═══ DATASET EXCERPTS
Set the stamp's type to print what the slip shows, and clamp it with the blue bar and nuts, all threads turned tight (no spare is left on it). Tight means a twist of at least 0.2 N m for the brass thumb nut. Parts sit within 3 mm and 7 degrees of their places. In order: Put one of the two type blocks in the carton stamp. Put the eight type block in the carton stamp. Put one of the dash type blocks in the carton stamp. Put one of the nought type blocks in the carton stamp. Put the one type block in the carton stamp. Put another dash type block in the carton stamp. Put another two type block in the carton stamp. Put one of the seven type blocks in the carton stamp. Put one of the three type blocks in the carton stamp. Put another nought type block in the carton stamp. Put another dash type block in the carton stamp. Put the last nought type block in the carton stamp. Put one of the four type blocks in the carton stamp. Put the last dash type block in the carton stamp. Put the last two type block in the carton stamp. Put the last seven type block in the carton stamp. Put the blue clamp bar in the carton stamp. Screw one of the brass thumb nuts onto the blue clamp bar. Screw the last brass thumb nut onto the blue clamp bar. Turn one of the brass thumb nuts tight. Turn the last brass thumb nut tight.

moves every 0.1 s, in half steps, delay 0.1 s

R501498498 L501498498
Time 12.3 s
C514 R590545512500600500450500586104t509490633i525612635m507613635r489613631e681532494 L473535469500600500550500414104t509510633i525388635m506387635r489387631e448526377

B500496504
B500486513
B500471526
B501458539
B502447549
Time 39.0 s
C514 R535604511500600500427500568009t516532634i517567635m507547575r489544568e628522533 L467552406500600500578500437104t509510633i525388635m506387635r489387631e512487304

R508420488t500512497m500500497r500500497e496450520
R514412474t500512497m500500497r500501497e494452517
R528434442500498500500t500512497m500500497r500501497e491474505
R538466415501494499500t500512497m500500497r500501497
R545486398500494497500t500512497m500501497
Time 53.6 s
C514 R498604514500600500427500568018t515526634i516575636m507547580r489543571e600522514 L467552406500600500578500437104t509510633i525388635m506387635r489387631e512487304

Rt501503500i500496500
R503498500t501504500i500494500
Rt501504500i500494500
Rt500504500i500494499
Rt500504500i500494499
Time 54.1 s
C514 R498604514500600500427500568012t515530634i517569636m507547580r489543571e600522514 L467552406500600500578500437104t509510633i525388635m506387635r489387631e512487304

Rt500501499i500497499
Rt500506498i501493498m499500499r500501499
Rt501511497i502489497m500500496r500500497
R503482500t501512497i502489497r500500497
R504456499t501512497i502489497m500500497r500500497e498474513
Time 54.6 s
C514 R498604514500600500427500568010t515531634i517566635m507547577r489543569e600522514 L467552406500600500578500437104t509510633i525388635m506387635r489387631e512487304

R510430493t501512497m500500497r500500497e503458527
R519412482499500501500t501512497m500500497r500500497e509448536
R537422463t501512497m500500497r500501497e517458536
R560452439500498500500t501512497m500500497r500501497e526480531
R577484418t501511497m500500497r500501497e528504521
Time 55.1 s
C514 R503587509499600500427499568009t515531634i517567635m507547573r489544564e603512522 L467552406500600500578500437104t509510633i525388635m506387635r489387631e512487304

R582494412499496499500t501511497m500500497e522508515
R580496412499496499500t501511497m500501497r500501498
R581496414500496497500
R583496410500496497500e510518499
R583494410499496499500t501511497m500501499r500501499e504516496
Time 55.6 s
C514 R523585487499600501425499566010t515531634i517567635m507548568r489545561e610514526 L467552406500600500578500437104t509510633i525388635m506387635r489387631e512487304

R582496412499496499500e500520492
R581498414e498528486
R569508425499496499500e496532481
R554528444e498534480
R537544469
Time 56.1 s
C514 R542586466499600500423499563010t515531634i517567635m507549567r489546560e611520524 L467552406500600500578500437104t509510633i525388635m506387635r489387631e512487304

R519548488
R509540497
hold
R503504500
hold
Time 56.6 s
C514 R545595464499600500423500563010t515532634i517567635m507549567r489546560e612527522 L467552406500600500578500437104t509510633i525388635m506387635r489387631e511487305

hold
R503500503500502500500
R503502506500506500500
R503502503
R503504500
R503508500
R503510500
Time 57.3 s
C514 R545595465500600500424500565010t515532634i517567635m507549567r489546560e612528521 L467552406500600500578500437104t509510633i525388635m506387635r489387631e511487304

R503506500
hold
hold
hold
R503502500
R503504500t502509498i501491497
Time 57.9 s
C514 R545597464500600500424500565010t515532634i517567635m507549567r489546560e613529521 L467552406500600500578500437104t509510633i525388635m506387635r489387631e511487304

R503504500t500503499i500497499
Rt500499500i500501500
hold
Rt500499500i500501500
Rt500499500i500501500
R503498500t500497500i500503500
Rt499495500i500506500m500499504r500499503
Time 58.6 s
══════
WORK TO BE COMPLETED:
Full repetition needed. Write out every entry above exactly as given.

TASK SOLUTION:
Set the stamp's type to print what the slip shows, and clamp it with the blue bar and nuts, all threads turned tight (no spare is left on it). Tight means a twist of at least 0.2 N m for the brass thumb nut. Parts sit within 3 mm and 7 degrees of their places. In order: Put one of the two type blocks in the carton stamp. Put the eight type block in the carton stamp. Put one of the dash type blocks in the carton stamp. Put one of the nought type blocks in the carton stamp. Put the one type block in the carton stamp. Put another dash type block in the carton stamp. Put another two type block in the carton stamp. Put one of the seven type blocks in the carton stamp. Put one of the three type blocks in the carton stamp. Put another nought type block in the carton stamp. Put another dash type block in the carton stamp. Put the last nought type block in the carton stamp. Put one of the four type blocks in the carton stamp. Put the last dash type block in the carton stamp. Put the last two type block in the carton stamp. Put the last seven type block in the carton stamp. Put the blue clamp bar in the carton stamp. Screw one of the brass thumb nuts onto the blue clamp bar. Screw the last brass thumb nut onto the blue clamp bar. Turn one of the brass thumb nuts tight. Turn the last brass thumb nut tight.

moves every 0.1 s, in half steps, delay 0.1 s

R501498498 L501498498
Time 12.3 s
C514 R590545512500600500450500586104t509490633i525612635m507613635r489613631e681532494 L473535469500600500550500414104t509510633i525388635m506387635r489387631e448526377

B500496504
B500486513
B500471526
B501458539
B502447549
Time 39.0 s
C514 R535604511500600500427500568009t516532634i517567635m507547575r489544568e628522533 L467552406500600500578500437104t509510633i525388635m506387635r489387631e512487304

R508420488t500512497m500500497r500500497e496450520
R514412474t500512497m500500497r500501497e494452517
R528434442500498500500t500512497m500500497r500501497e491474505
R538466415501494499500t500512497m500500497r500501497
R545486398500494497500t500512497m500501497
Time 53.6 s
C514 R498604514500600500427500568018t515526634i516575636m507547580r489543571e600522514 L467552406500600500578500437104t509510633i525388635m506387635r489387631e512487304

Rt501503500i500496500
R503498500t501504500i500494500
Rt501504500i500494500
Rt500504500i500494499
Rt500504500i500494499
Time 54.1 s
C514 R498604514500600500427500568012t515530634i517569636m507547580r489543571e600522514 L467552406500600500578500437104t509510633i525388635m506387635r489387631e512487304

Rt500501499i500497499
Rt500506498i501493498m499500499r500501499
Rt501511497i502489497m500500496r500500497
R503482500t501512497i502489497r500500497
R504456499t501512497i502489497m500500497r500500497e498474513
Time 54.6 s
C514 R498604514500600500427500568010t515531634i517566635m507547577r489543569e600522514 L467552406500600500578500437104t509510633i525388635m506387635r489387631e512487304

R510430493t501512497m500500497r500500497e503458527
R519412482499500501500t501512497m500500497r500500497e509448536
R537422463t501512497m500500497r500501497e517458536
R560452439500498500500t501512497m500500497r500501497e526480531
R577484418t501511497m500500497r500501497e528504521
Time 55.1 s
C514 R503587509499600500427499568009t515531634i517567635m507547573r489544564e603512522 L467552406500600500578500437104t509510633i525388635m506387635r489387631e512487304

R582494412499496499500t501511497m500500497e522508515
R580496412499496499500t501511497m500501497r500501498
R581496414500496497500
R583496410500496497500e510518499
R583494410499496499500t501511497m500501499r500501499e504516496
Time 55.6 s
C514 R523585487499600501425499566010t515531634i517567635m507548568r489545561e610514526 L467552406500600500578500437104t509510633i525388635m506387635r489387631e512487304

R582496412499496499500e500520492
R581498414e498528486
R569508425499496499500e496532481
R554528444e498534480
R537544469
Time 56.1 s
C514 R542586466499600500423499563010t515531634i517567635m507549567r489546560e611520524 L467552406500600500578500437104t509510633i525388635m506387635r489387631e512487304

R519548488
R509540497
hold
R503504500
hold
Time 56.6 s
C514 R545595464499600500423500563010t515532634i517567635m507549567r489546560e612527522 L467552406500600500578500437104t509510633i525388635m506387635r489387631e511487305

hold
R503500503500502500500
R503502506500506500500
R503502503
R503504500
R503508500
R503510500
Time 57.3 s
C514 R545595465500600500424500565010t515532634i517567635m507549567r489546560e612528521 L467552406500600500578500437104t509510633i525388635m506387635r489387631e511487304

R503506500
hold
hold
hold
R503502500
R503504500t502509498i501491497
Time 57.9 s
C514 R545597464500600500424500565010t515532634i517567635m507549567r489546560e613529521 L467552406500600500578500437104t509510633i525388635m506387635r489387631e511487304

R503504500t500503499i500497499
Rt500499500i500501500
hold
Rt500499500i500501500
Rt500499500i500501500
R503498500t500497500i500503500
Rt499495500i500506500m500499504r500499503
Time 58.6 s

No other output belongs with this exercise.